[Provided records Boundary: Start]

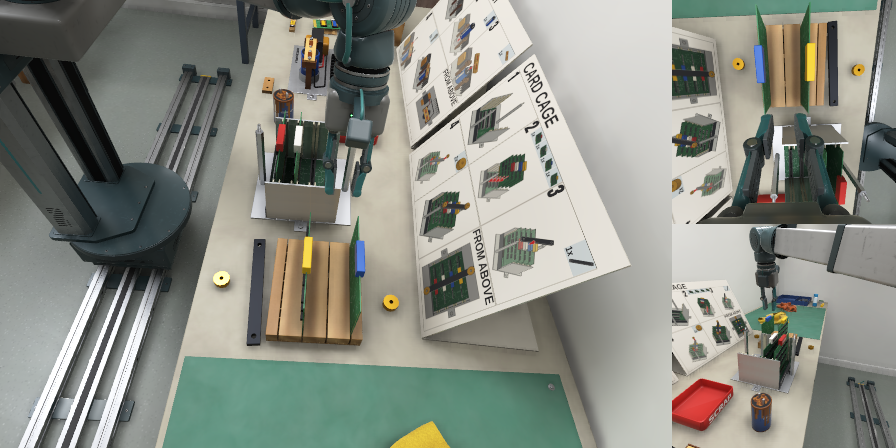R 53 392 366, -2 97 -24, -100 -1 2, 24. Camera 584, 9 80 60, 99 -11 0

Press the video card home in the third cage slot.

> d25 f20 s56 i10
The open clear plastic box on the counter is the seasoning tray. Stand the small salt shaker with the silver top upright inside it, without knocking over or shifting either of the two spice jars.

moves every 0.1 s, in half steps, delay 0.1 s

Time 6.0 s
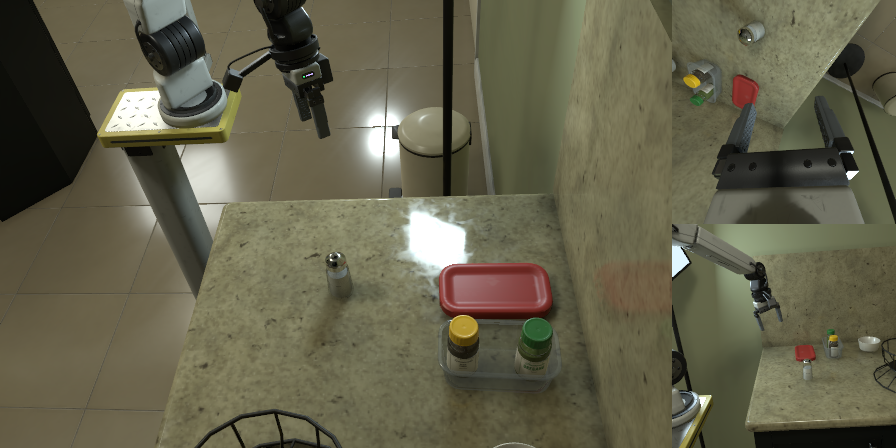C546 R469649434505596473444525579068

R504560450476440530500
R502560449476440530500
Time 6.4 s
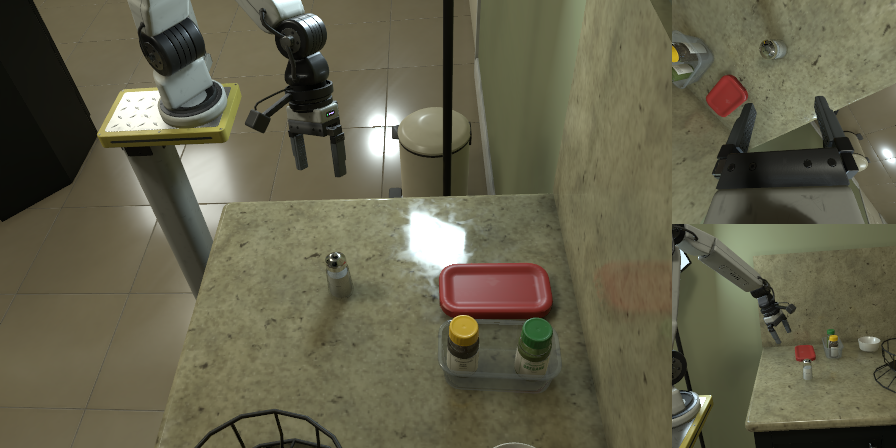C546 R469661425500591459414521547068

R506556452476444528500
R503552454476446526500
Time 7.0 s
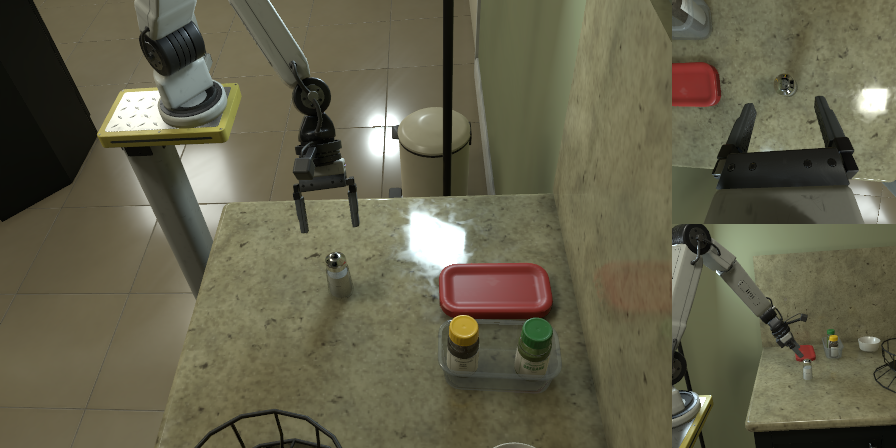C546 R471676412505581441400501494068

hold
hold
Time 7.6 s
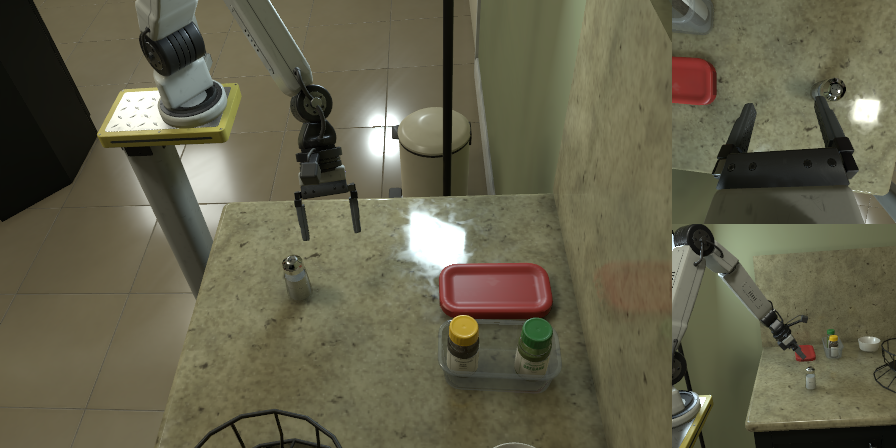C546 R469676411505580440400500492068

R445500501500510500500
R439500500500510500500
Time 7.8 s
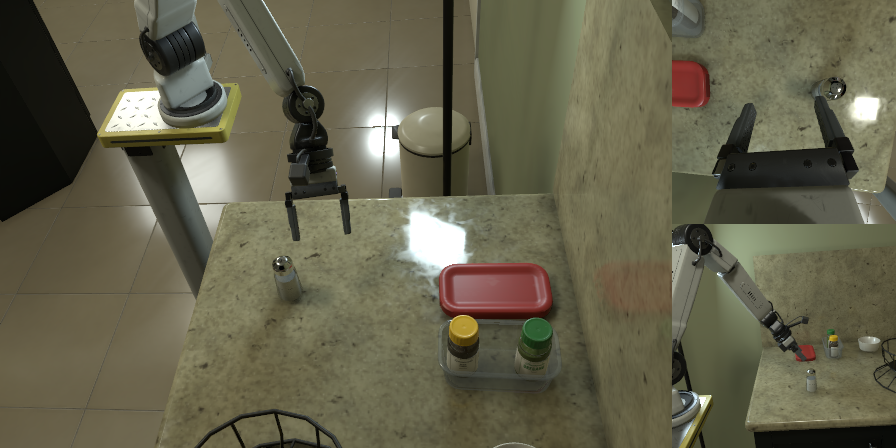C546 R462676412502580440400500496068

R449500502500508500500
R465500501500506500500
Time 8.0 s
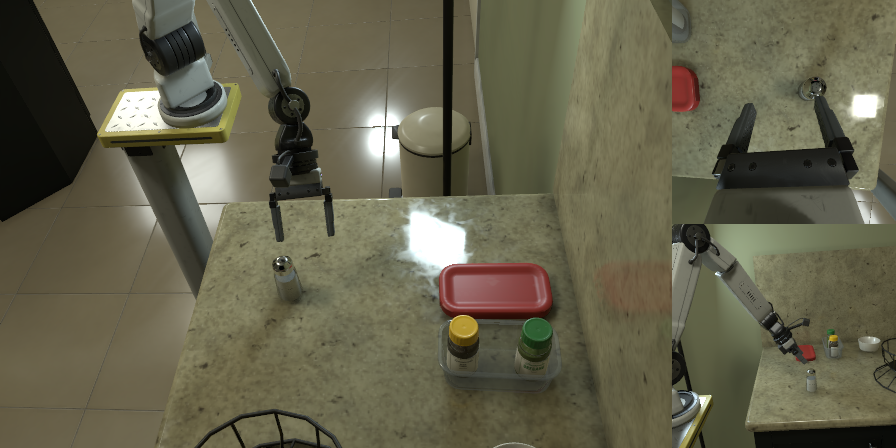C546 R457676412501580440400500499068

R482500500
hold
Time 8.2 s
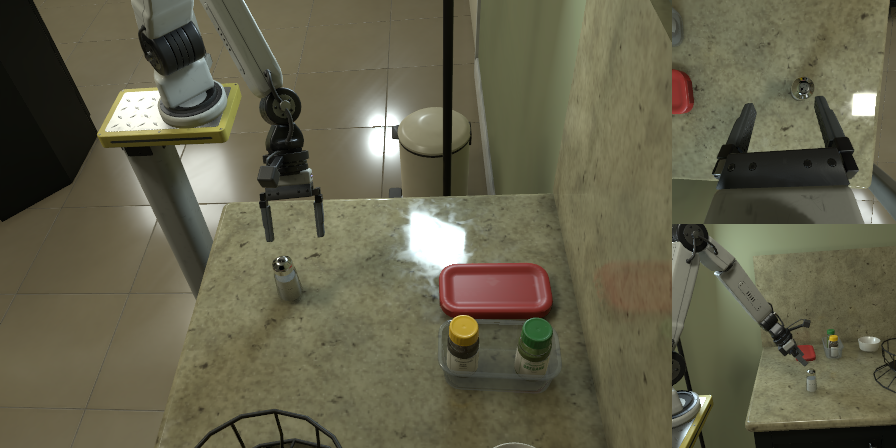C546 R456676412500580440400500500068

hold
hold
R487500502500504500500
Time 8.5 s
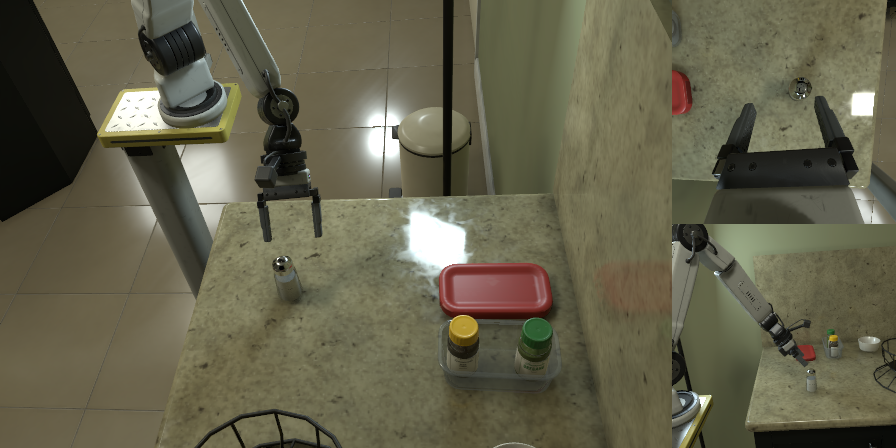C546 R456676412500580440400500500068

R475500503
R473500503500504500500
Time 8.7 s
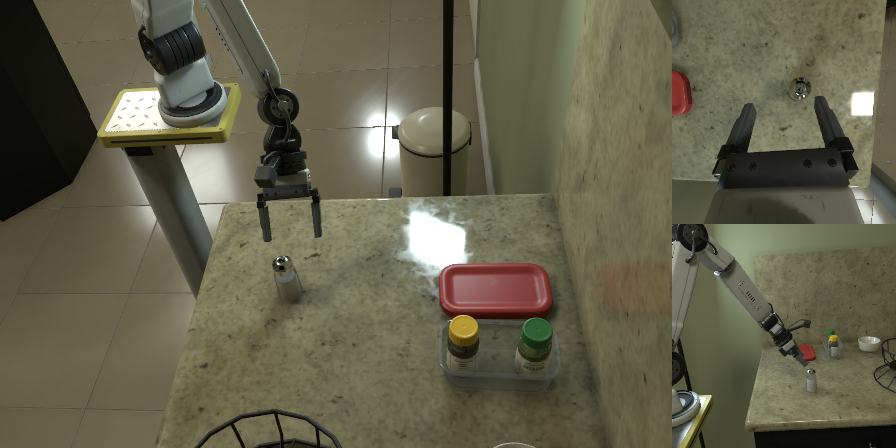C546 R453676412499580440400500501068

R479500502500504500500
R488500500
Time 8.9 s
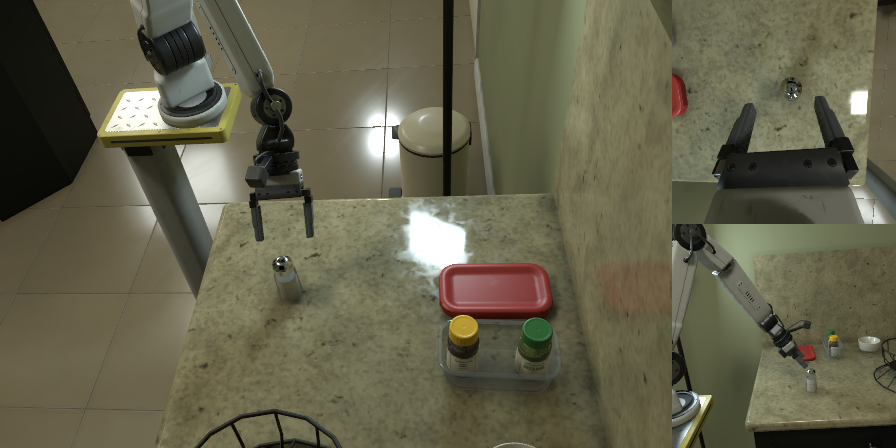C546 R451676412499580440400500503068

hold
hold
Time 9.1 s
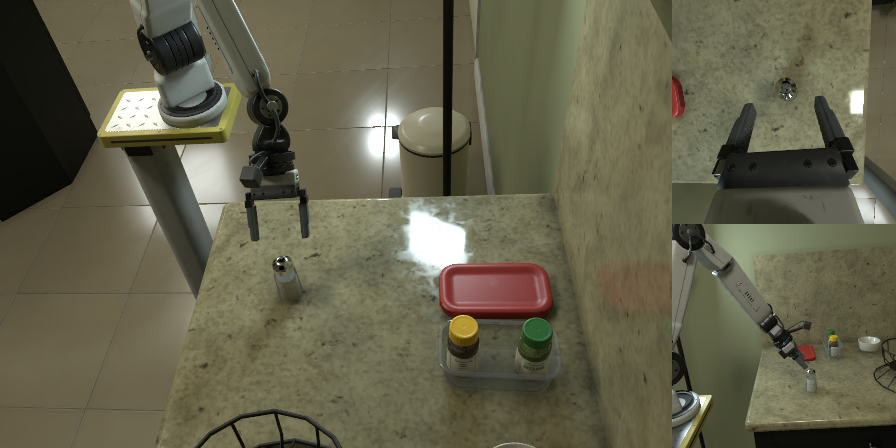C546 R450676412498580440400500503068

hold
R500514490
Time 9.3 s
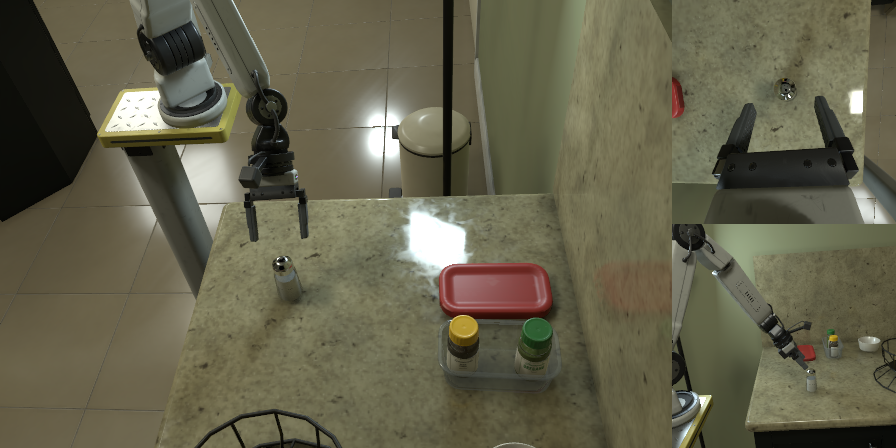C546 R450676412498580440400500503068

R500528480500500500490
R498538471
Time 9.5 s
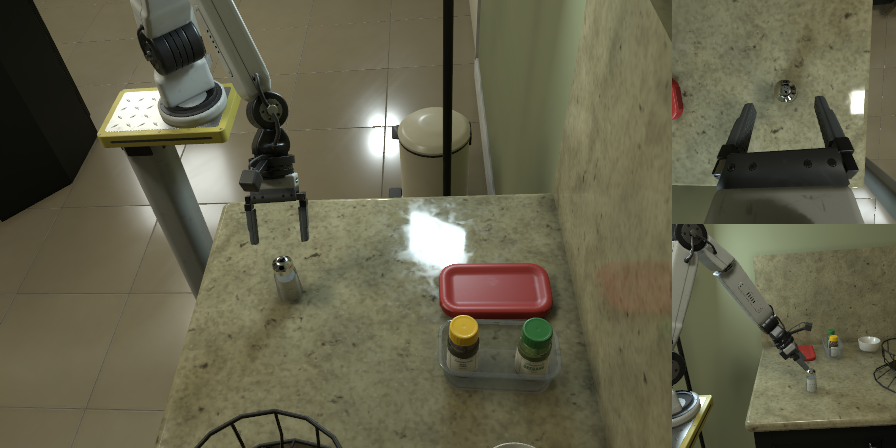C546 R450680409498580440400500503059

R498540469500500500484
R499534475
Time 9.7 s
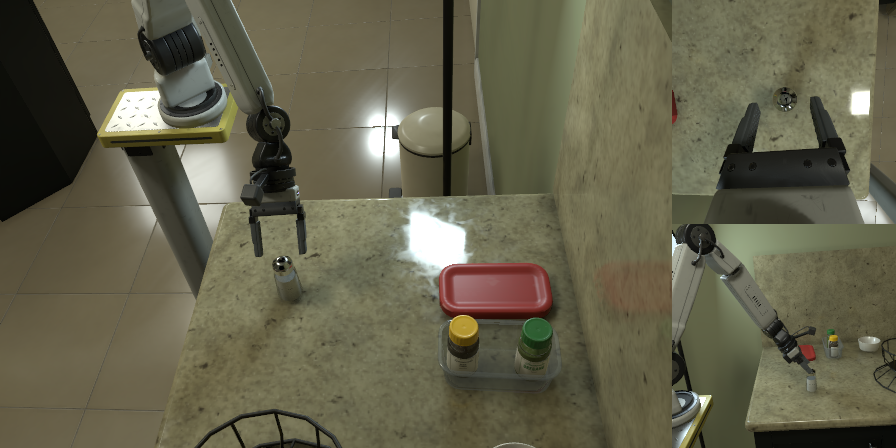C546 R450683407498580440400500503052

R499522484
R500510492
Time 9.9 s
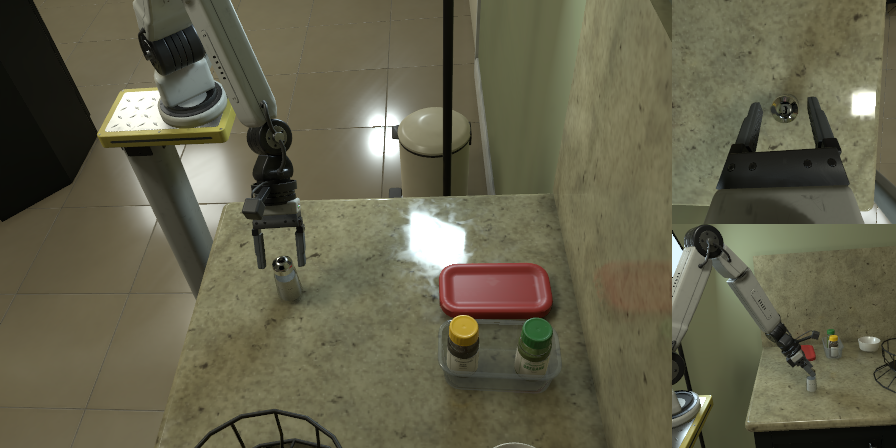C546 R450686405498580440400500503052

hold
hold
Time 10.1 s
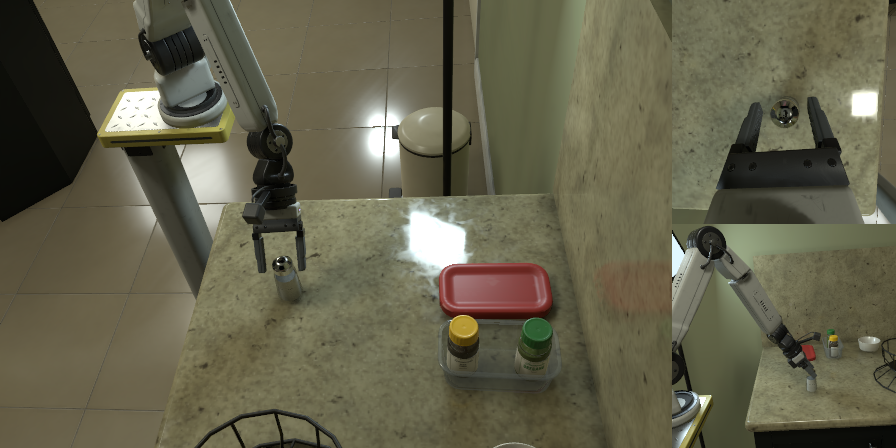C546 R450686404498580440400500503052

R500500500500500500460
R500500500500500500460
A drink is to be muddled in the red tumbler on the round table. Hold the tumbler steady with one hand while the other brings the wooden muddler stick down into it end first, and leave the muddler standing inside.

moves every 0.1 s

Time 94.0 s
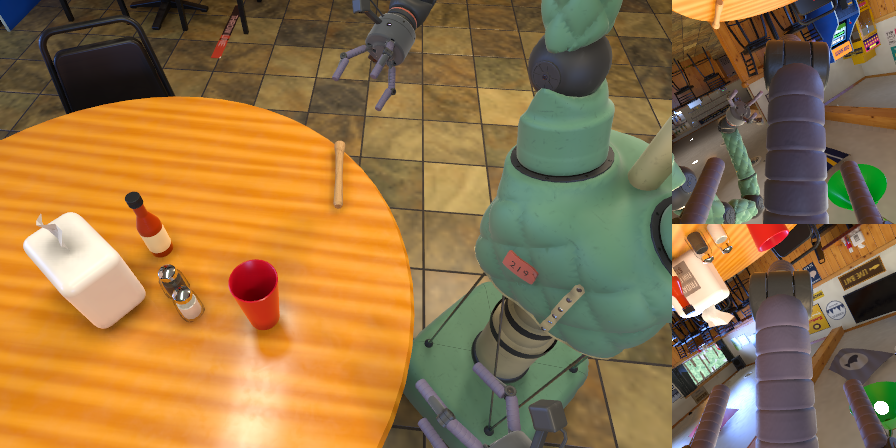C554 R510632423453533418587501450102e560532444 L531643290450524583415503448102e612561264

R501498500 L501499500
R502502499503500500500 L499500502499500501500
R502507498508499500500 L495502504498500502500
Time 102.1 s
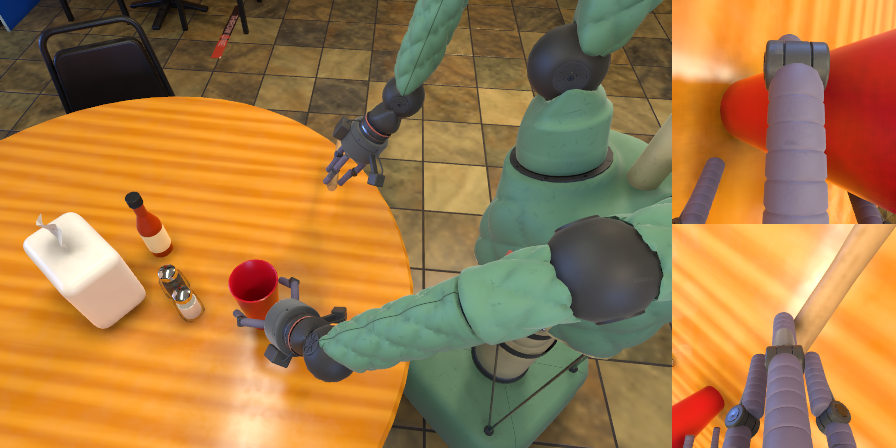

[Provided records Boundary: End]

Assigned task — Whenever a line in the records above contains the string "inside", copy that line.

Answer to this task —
The open clear plastic box on the counter is the seasoning tray. Stand the small salt shaker with the silver top upright inside it, without knocking over or shifting either of the two spice jars.
A drink is to be muddled in the red tumbler on the round table. Hold the tumbler steady with one hand while the other brings the wooden muddler stick down into it end first, and leave the muddler standing inside.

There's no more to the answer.